A book that masterfully exposes your religious and political sensibilities.
I read this book for the first time about 19 years ago and read it again 3 years show. It never lost its luster for me and it’s hands down the most influential sci-fi book I read in my life.
I had the chance in this life to live through communism and capitalism. No form of social organization is perfect. I’m critical of both, especially communism. I also don’t think that we can reach utopia. There’s a dystopia in each utopia. We should work towards a healthy worldview that is not destructive and exploitative of the world around us and other beings including human beings.

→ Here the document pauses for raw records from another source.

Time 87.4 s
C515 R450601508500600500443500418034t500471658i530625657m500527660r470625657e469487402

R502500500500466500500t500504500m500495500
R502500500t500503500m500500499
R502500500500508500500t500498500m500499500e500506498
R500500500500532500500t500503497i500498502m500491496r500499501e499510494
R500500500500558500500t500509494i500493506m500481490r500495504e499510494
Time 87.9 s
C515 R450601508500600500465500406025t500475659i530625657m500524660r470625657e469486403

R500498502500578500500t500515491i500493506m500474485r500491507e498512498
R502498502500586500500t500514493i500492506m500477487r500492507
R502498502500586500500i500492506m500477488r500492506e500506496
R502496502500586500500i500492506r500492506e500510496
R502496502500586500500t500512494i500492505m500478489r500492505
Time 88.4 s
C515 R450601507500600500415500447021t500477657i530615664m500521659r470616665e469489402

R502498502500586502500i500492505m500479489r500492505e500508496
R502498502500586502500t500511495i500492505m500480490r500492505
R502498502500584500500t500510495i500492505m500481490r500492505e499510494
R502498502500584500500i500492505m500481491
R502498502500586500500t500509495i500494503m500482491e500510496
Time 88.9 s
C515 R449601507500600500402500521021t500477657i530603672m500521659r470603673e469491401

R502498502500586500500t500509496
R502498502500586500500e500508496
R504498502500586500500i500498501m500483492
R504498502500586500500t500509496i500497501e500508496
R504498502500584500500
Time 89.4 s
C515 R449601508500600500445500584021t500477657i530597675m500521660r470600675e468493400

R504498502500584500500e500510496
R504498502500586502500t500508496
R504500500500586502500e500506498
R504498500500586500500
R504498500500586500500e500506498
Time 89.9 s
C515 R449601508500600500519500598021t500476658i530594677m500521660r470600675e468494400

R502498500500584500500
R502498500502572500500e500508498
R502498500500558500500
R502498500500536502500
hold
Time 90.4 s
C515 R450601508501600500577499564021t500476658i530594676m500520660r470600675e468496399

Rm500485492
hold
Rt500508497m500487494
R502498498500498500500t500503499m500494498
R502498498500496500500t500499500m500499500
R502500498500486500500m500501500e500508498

One of the biggest lessons from Dune is that if you exploit and push people to such extremes they will have no choice but to fight back. Sometimes that fight can take the shape of a holly war. Extremes lead to extremes. I love it that Frank Herbert left it open for everyone to extract their own conclusions.
I always get a laugh when some studio tries to make a Dune Movie.
It's not a traditional story, like you said, it's more of a history.
I read something different into it. What I got out of it was that no matter how powerful you are, there's always some speck of (spice) dust that can stop you dead in your tracks.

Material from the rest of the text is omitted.